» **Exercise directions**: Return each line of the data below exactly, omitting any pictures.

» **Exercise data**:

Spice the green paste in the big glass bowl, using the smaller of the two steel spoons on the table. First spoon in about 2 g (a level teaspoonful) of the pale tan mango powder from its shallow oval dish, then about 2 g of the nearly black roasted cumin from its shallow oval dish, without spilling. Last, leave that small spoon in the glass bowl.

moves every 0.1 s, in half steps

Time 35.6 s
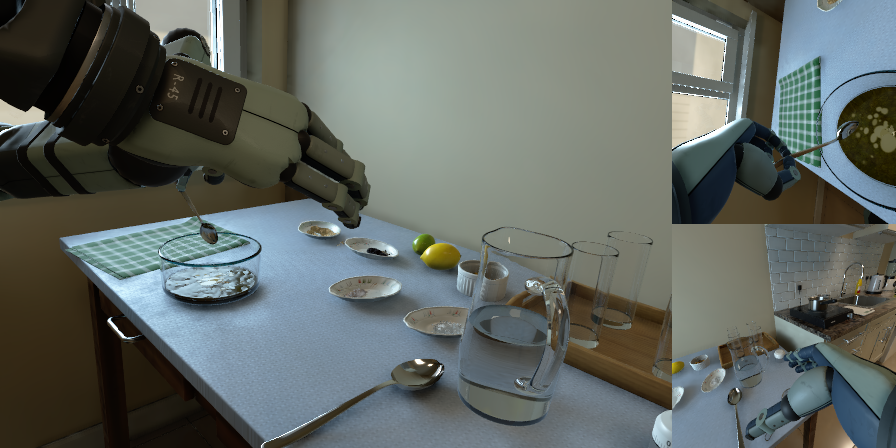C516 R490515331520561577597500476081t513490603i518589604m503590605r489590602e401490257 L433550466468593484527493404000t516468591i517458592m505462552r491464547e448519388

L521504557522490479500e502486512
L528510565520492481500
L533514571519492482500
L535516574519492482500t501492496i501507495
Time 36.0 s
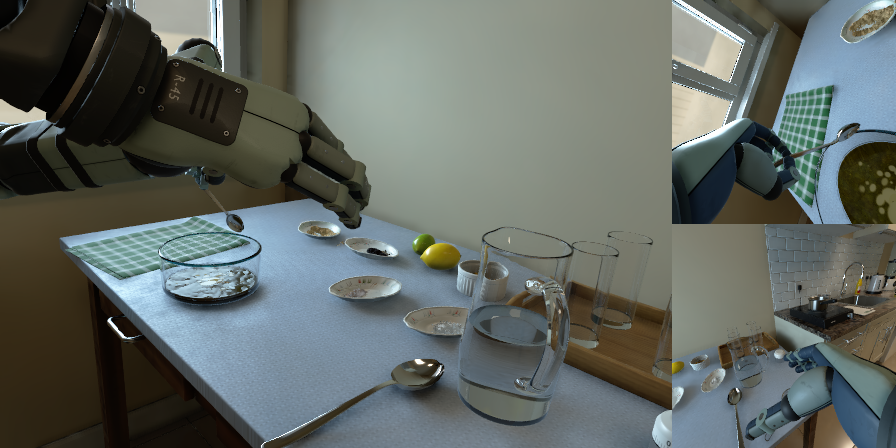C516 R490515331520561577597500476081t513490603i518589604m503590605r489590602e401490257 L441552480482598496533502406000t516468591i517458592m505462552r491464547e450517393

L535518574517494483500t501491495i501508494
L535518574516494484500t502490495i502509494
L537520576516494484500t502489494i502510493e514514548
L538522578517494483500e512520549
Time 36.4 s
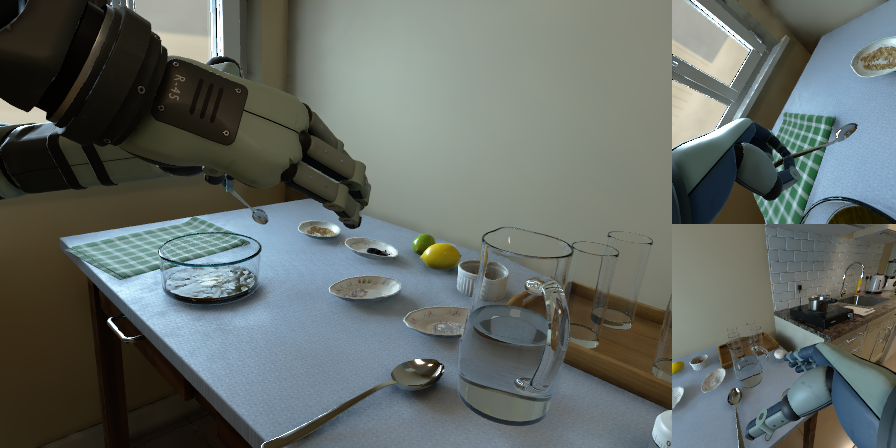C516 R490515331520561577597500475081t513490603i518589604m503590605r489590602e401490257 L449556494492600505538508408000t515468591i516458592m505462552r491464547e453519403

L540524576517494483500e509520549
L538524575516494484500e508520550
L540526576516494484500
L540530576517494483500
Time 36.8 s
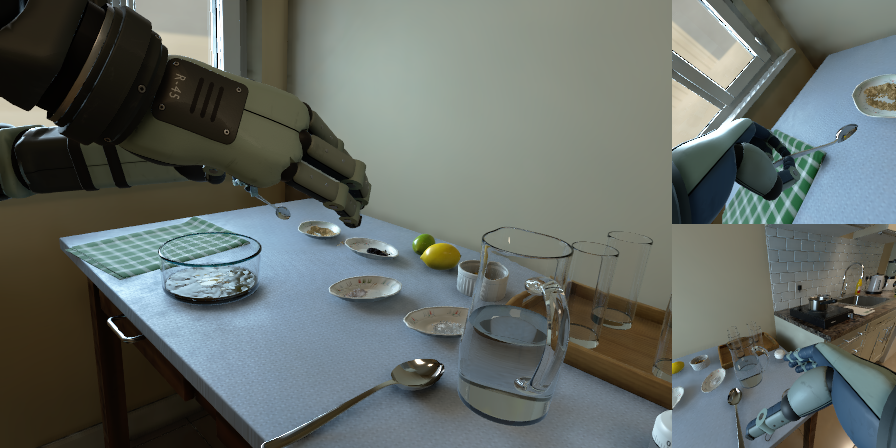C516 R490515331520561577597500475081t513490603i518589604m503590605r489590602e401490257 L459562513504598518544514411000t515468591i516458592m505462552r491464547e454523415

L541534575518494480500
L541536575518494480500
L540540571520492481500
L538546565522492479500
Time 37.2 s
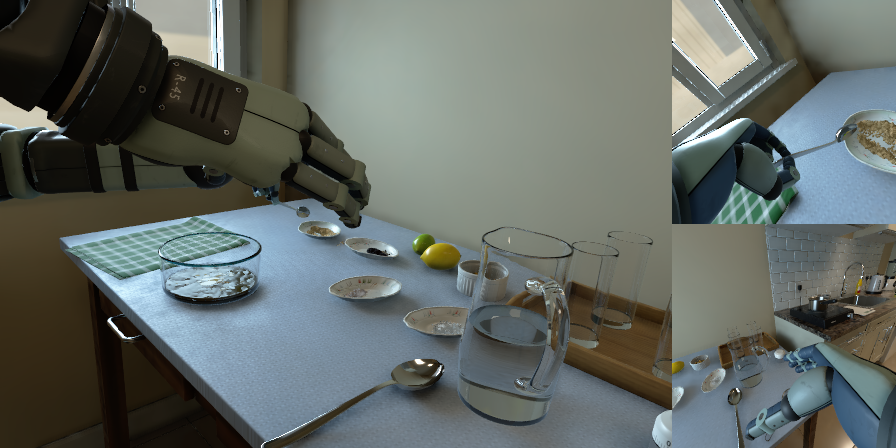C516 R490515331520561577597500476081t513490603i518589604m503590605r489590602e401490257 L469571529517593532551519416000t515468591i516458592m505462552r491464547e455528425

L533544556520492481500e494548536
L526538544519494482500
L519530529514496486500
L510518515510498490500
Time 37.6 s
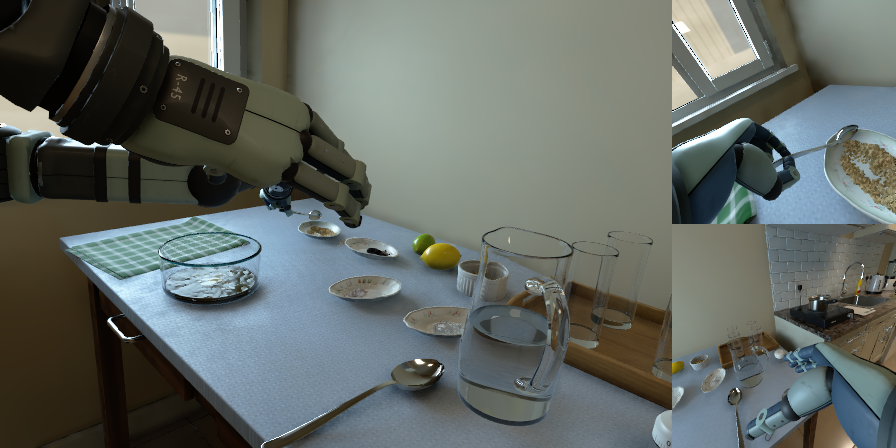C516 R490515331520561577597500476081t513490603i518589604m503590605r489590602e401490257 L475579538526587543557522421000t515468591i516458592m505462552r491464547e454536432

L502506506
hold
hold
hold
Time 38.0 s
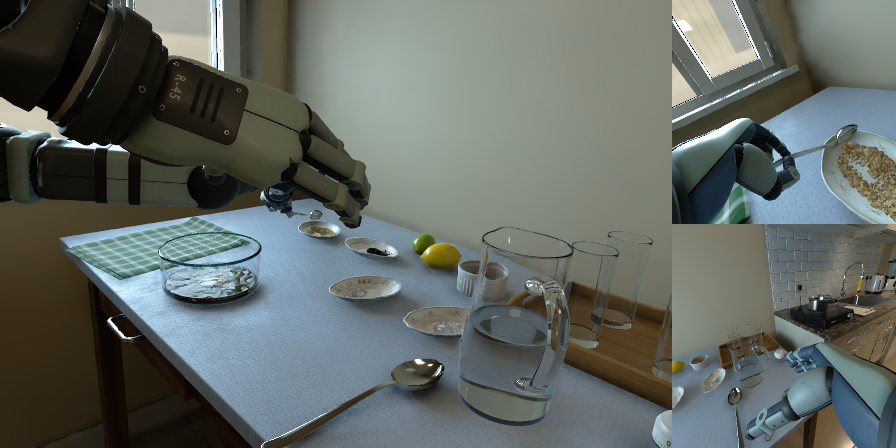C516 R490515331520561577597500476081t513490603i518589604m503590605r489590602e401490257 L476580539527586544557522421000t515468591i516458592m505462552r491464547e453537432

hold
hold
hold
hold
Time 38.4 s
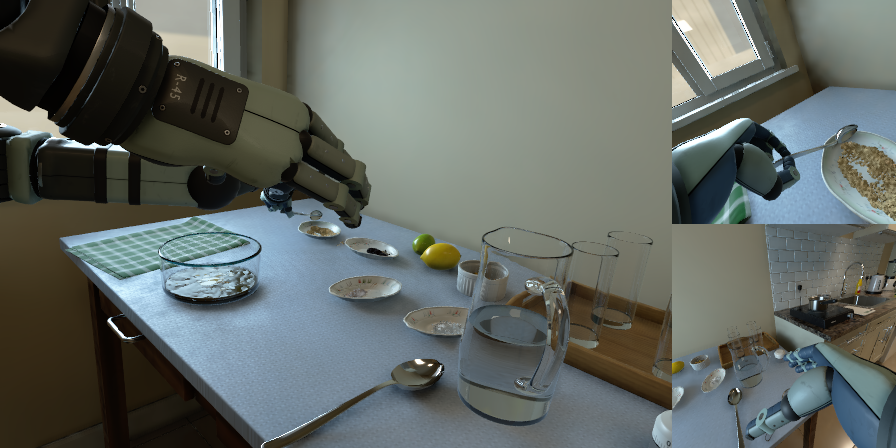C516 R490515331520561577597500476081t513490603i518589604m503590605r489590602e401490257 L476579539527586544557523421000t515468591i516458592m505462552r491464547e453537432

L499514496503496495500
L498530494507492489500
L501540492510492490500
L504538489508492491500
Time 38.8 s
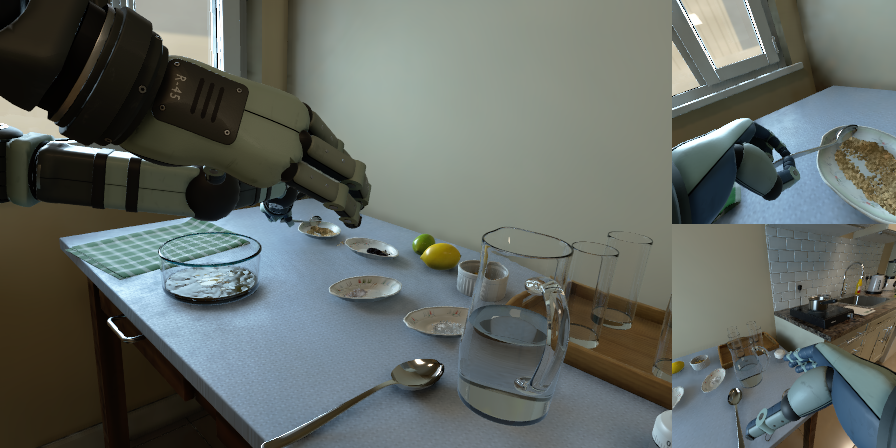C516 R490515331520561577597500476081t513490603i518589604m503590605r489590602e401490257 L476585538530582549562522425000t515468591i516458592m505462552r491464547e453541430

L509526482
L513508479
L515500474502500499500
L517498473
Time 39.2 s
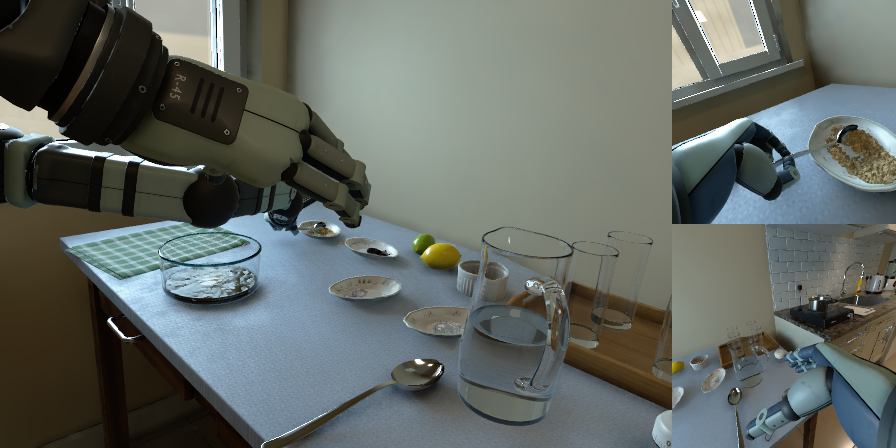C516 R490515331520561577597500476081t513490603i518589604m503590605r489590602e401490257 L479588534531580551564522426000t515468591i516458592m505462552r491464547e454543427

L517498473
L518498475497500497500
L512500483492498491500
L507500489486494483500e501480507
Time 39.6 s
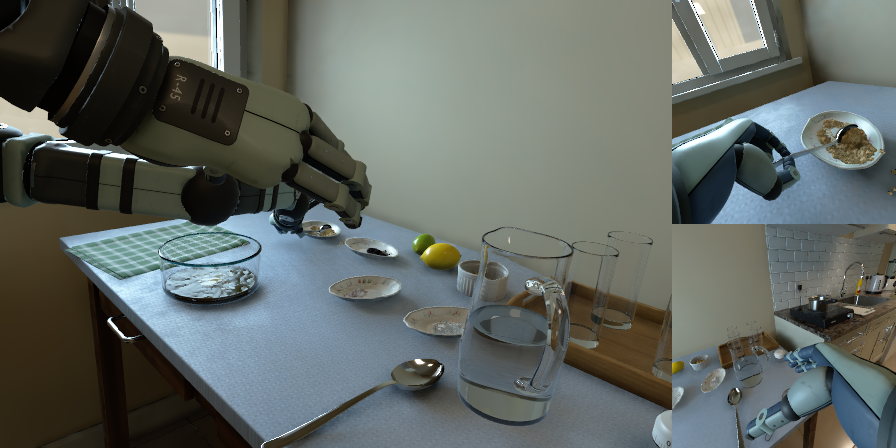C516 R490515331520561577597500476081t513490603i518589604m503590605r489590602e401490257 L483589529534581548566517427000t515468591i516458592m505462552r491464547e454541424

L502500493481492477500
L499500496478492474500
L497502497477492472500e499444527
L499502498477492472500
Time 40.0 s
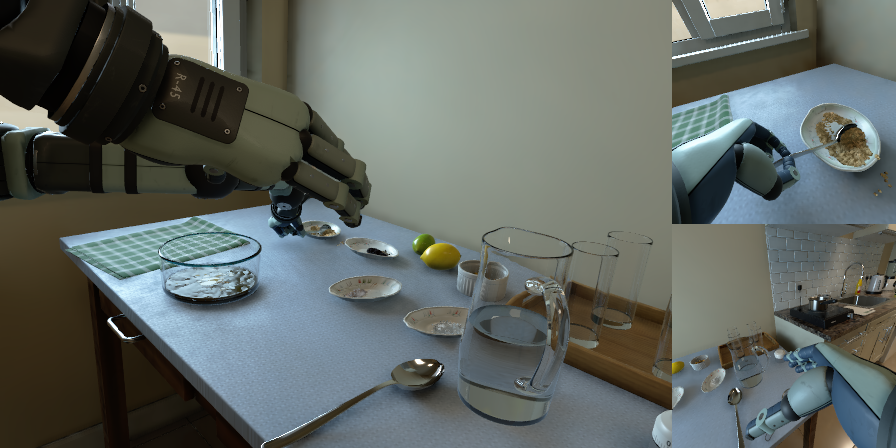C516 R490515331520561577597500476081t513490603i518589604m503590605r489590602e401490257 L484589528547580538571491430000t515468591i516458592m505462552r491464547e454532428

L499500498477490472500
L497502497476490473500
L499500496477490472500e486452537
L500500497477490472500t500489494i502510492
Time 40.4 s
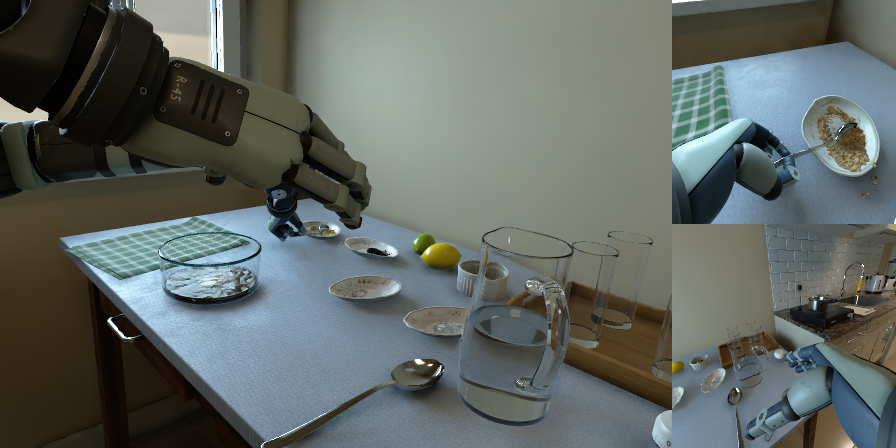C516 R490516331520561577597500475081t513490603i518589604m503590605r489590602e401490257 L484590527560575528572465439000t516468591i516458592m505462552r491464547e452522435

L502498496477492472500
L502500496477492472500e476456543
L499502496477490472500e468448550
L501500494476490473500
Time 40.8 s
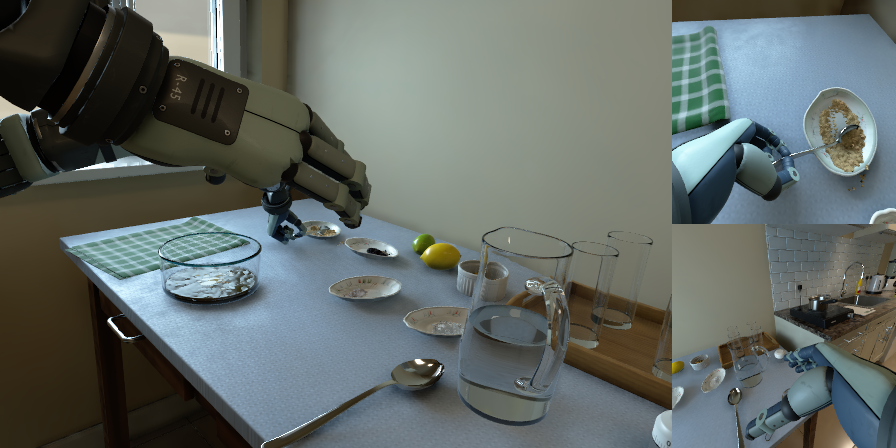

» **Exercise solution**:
Spice the green paste in the big glass bowl, using the smaller of the two steel spoons on the table. First spoon in about 2 g (a level teaspoonful) of the pale tan mango powder from its shallow oval dish, then about 2 g of the nearly black roasted cumin from its shallow oval dish, without spilling. Last, leave that small spoon in the glass bowl.

moves every 0.1 s, in half steps

Time 35.6 s
C516 R490515331520561577597500476081t513490603i518589604m503590605r489590602e401490257 L433550466468593484527493404000t516468591i517458592m505462552r491464547e448519388

L521504557522490479500e502486512
L528510565520492481500
L533514571519492482500
L535516574519492482500t501492496i501507495
Time 36.0 s
C516 R490515331520561577597500476081t513490603i518589604m503590605r489590602e401490257 L441552480482598496533502406000t516468591i517458592m505462552r491464547e450517393

L535518574517494483500t501491495i501508494
L535518574516494484500t502490495i502509494
L537520576516494484500t502489494i502510493e514514548
L538522578517494483500e512520549
Time 36.4 s
C516 R490515331520561577597500475081t513490603i518589604m503590605r489590602e401490257 L449556494492600505538508408000t515468591i516458592m505462552r491464547e453519403

L540524576517494483500e509520549
L538524575516494484500e508520550
L540526576516494484500
L540530576517494483500
Time 36.8 s
C516 R490515331520561577597500475081t513490603i518589604m503590605r489590602e401490257 L459562513504598518544514411000t515468591i516458592m505462552r491464547e454523415

L541534575518494480500
L541536575518494480500
L540540571520492481500
L538546565522492479500
Time 37.2 s
C516 R490515331520561577597500476081t513490603i518589604m503590605r489590602e401490257 L469571529517593532551519416000t515468591i516458592m505462552r491464547e455528425

L533544556520492481500e494548536
L526538544519494482500
L519530529514496486500
L510518515510498490500
Time 37.6 s
C516 R490515331520561577597500476081t513490603i518589604m503590605r489590602e401490257 L475579538526587543557522421000t515468591i516458592m505462552r491464547e454536432

L502506506
hold
hold
hold
Time 38.0 s
C516 R490515331520561577597500476081t513490603i518589604m503590605r489590602e401490257 L476580539527586544557522421000t515468591i516458592m505462552r491464547e453537432

hold
hold
hold
hold
Time 38.4 s
C516 R490515331520561577597500476081t513490603i518589604m503590605r489590602e401490257 L476579539527586544557523421000t515468591i516458592m505462552r491464547e453537432

L499514496503496495500
L498530494507492489500
L501540492510492490500
L504538489508492491500
Time 38.8 s
C516 R490515331520561577597500476081t513490603i518589604m503590605r489590602e401490257 L476585538530582549562522425000t515468591i516458592m505462552r491464547e453541430

L509526482
L513508479
L515500474502500499500
L517498473
Time 39.2 s
C516 R490515331520561577597500476081t513490603i518589604m503590605r489590602e401490257 L479588534531580551564522426000t515468591i516458592m505462552r491464547e454543427

L517498473
L518498475497500497500
L512500483492498491500
L507500489486494483500e501480507
Time 39.6 s
C516 R490515331520561577597500476081t513490603i518589604m503590605r489590602e401490257 L483589529534581548566517427000t515468591i516458592m505462552r491464547e454541424

L502500493481492477500
L499500496478492474500
L497502497477492472500e499444527
L499502498477492472500
Time 40.0 s
C516 R490515331520561577597500476081t513490603i518589604m503590605r489590602e401490257 L484589528547580538571491430000t515468591i516458592m505462552r491464547e454532428

L499500498477490472500
L497502497476490473500
L499500496477490472500e486452537
L500500497477490472500t500489494i502510492
Time 40.4 s
C516 R490516331520561577597500475081t513490603i518589604m503590605r489590602e401490257 L484590527560575528572465439000t516468591i516458592m505462552r491464547e452522435

L502498496477492472500
L502500496477492472500e476456543
L499502496477490472500e468448550
L501500494476490473500
Time 40.8 s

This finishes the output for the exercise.